Argon : une technique innovante de conservations des transplants rénaux

19 novembre 2014 - 4:30pm

Thème: 
Transplantation
Référence: 
O-037

Objectifs
Paradoxalement, la conservation d’organe crée des lésions d’ischémie-reperfusion (IR), responsable de reprise retardée de fonction et de dysfonction chronique du transplant. Les techniques classiques de conservation utilisent l’air ambiant. Une piste explorée est la modification de l’atmosphère gazeuse. L’objectif de notre étude a été d’évaluer une stratégie innovante de conservation des transplants rénaux en présence de gaz noble afin de limiter les lésions d’IR.

Méthodes
À partir d’un modèle validé d’autotransplantation rénale hétérotopique chez le porc (Faure A, Transpl Proc, 2013), les transplants prélevés ont été rincés et mis en conservation 30 heures à 4 °C dans une solution de conservation standard présaturée en gaz (air, azote 100 %, argon 100 % ou xénon 100 %, n = 6 dans chaque groupe) avant transplantation. Une néphrectomie controlatérale concomitante était réalisée. Les porcs ont été surveillés quotidiennement pendant 21 jours.

Résultats
L’argon a fortement amélioré la survie (83,3 % versus 33,3 % dans le groupe air, p = 0,04) et le fonction rénale (créatinine à j7 : 1243,6 ± 15,6 μmol/l versus 2158 ± 25,7 μmol/l dans le groupe air, p = 0,04).
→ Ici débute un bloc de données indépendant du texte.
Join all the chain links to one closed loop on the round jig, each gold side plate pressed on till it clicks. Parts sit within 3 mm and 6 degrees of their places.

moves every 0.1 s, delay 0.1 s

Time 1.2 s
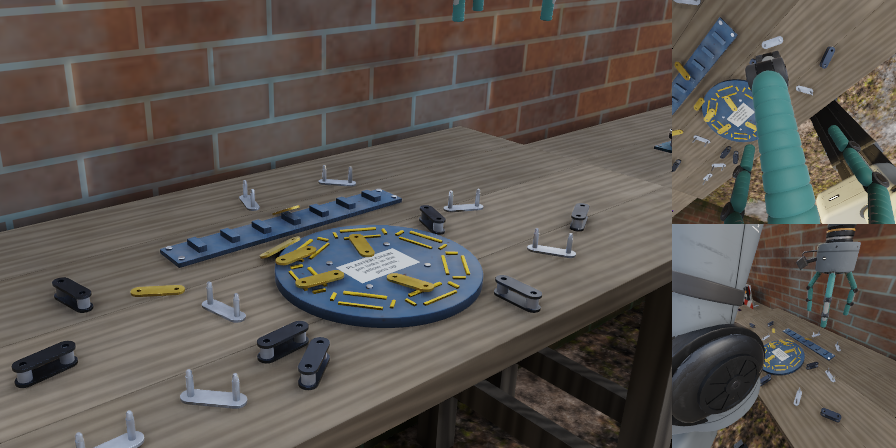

Une reprise de fonction et une sortie de tubulopathie plus précoce des transplants a été observé chez les porcs argon. Tous les porcs xénon et azote sont décédés. À j21, les transplants argon avaient d’un point de vue histologique une meilleure préservation de leur intégrité structurelle cellulaire avec moins d’inflammation, de fibrose interstitielles et d’atrophie tubulaire. Les rapports RAA/TBARS et taux d’Hsp 27, étaient significativement plus élevés dans le groupe Argon, traduisant l’effet protecteur de ce gaz vis-à-vis du stress oxydant. Les taux de TNFalpha, IL-1beta et IL-6 ont montré une diminution significative de la réponse inflammatoire avec l’argon.

Conclusion
Dans notre étude, l’argon a eu un effet rénoprotecteur sur les transplants rénaux. Bien que le mécanisme d’action de l’argon ne soit pas actuellement élucidé, il semble que la protéine Hsp 27 soit un élément central de l’effet cytoprotecteur de ce gaz. Ces données doivent être confirmées et validées avant une application humaine.